New studies have shown that light pollution is impacting the way insects hunt, mate, and protect themselves. It has made them disoriented and vulnerable to predators and other external threats. It has adversely affected the population of insects and threatens to disrupt the ecological balance in many areas on the planet.
Along with the threat posed by pesticides, loss of habitat, industrial pollution is a host of factors, light pollution created by humans is posing a potent threat to the existence of many types of insects.
Over half a million species of insects on the planet are nocturnal and light pollution adversely impacts their life cycles. Artificial light cover is increasing across the planet and covers a quarter of the land surface of the planet.
Light Pollution Directs Affecting Insect Population
Several studies have indicated that light pollution is harming the insect, bird, and animal populations, especially the nocturnal species. It can affect birds, bats, animals, insects, and even plants.
Douglas Boyes from the Centre for Ecology and Hydrology, UK, focused on the moth caterpillar in southern England. They focused on the caterpillars as they remain confined to a limited area during their lifespan. So any changes in their behavior could be attributed to local conditions.
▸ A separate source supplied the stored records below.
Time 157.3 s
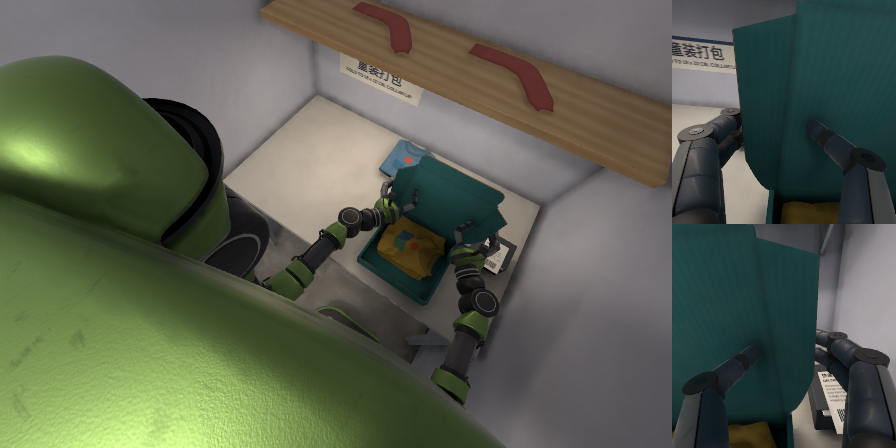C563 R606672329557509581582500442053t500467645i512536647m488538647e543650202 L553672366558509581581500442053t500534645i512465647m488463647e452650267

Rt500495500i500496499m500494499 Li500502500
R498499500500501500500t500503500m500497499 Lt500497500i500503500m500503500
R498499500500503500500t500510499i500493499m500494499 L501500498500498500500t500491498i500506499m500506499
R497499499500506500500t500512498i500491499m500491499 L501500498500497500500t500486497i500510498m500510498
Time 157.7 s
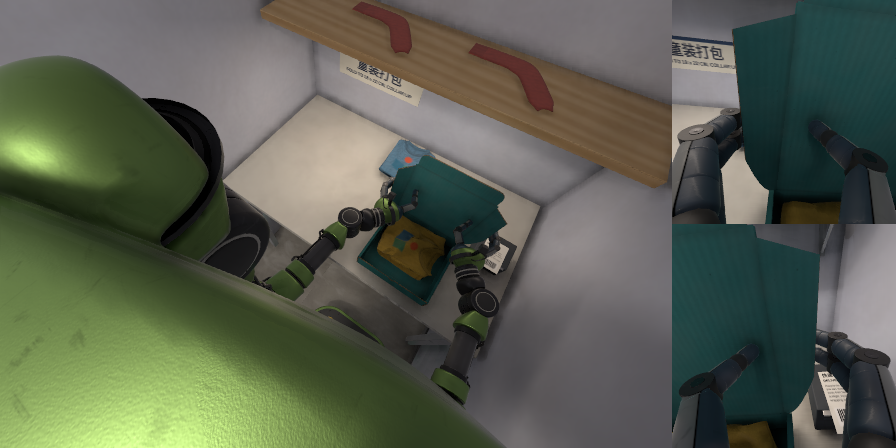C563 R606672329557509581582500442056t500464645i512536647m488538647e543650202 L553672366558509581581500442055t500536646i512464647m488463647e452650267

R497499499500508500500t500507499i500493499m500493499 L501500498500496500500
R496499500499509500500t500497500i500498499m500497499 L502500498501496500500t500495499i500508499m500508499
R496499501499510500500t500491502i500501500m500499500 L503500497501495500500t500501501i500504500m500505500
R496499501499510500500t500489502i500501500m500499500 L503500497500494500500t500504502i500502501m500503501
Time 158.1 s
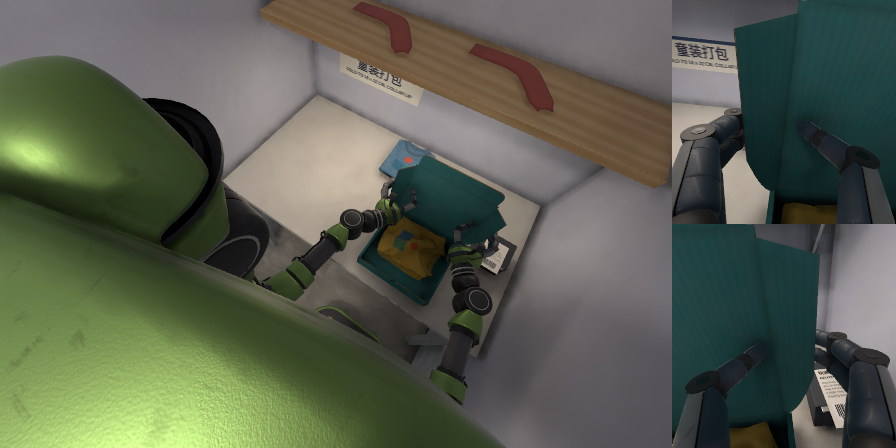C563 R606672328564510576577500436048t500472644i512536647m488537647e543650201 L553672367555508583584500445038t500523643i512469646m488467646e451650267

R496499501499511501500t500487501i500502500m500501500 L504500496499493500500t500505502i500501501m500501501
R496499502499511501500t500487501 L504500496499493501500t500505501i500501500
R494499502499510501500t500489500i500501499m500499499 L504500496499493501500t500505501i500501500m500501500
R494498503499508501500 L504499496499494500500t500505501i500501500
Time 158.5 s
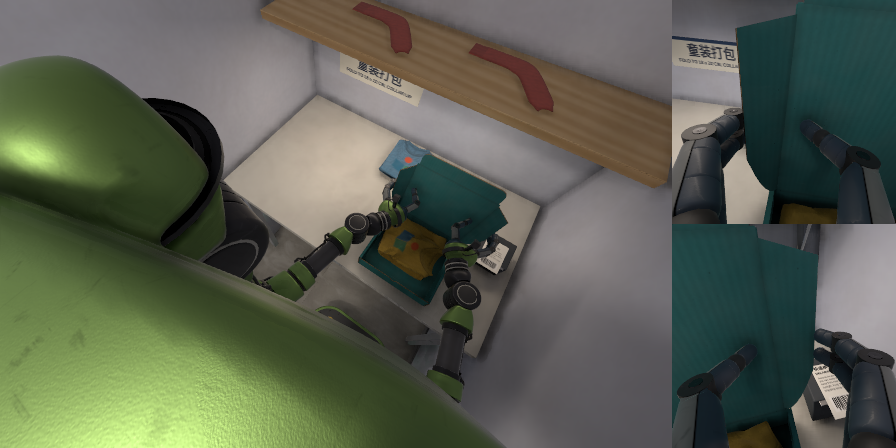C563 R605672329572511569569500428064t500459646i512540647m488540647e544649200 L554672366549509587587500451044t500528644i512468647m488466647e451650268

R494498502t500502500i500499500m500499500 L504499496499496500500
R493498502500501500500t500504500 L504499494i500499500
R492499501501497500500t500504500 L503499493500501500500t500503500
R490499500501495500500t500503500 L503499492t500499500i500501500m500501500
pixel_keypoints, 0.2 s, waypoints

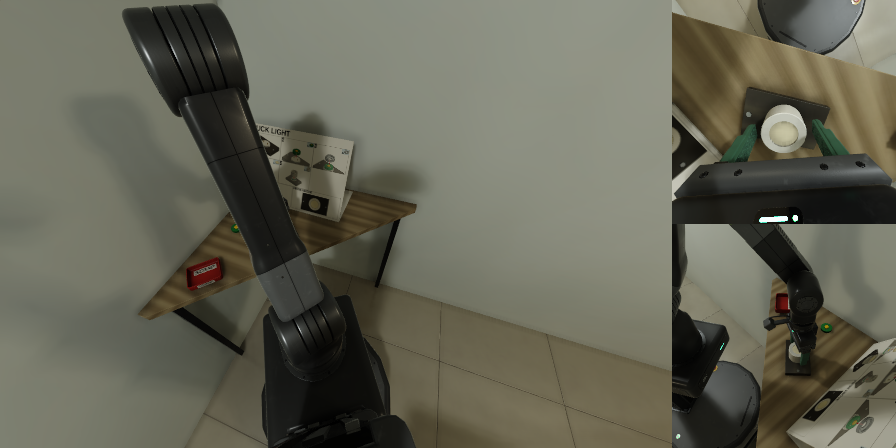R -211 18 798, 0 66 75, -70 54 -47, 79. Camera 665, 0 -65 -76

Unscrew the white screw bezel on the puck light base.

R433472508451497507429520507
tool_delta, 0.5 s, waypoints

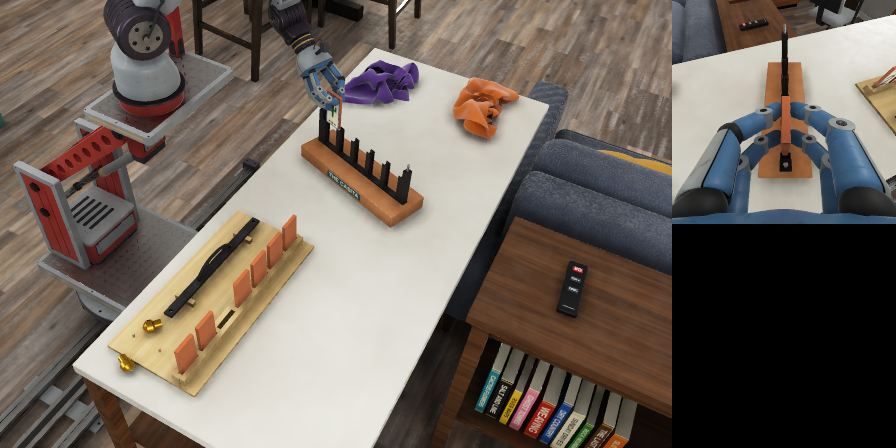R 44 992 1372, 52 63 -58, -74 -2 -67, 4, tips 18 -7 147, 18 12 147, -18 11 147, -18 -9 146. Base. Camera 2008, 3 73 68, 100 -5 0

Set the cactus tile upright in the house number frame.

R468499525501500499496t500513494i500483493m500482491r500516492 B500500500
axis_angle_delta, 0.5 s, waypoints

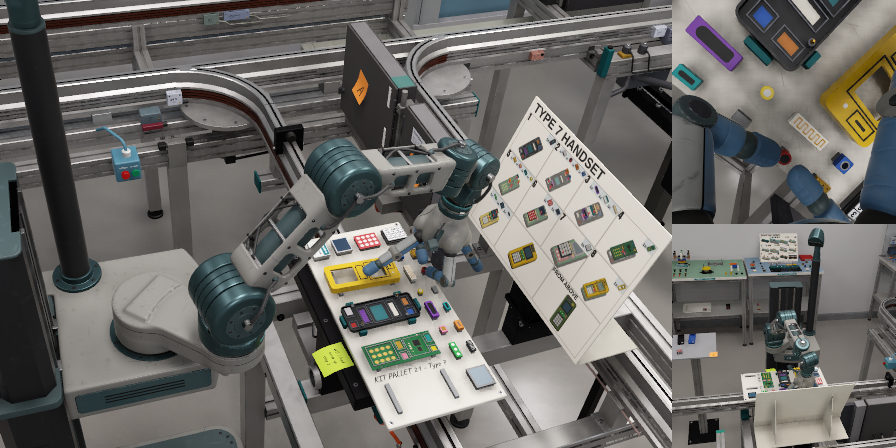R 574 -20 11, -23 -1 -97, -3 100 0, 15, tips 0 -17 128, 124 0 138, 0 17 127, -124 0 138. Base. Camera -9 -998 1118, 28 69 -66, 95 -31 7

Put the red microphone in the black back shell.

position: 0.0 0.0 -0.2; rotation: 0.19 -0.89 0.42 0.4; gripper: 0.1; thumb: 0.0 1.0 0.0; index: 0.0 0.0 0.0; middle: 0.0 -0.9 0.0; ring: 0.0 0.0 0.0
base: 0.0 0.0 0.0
Moths are extremely diverse ecologically and evolutionarily. Studying them can give a good idea of other nocturnal insects as they are representative of other species of insects. Boyes and his team spent a total of 400 hours outdoors studying the caterpillars in various conditions.
Boyes visited about 27 sets of sample sites that were the home of a couple of diverse clusters of caterpillars that could be studied easily.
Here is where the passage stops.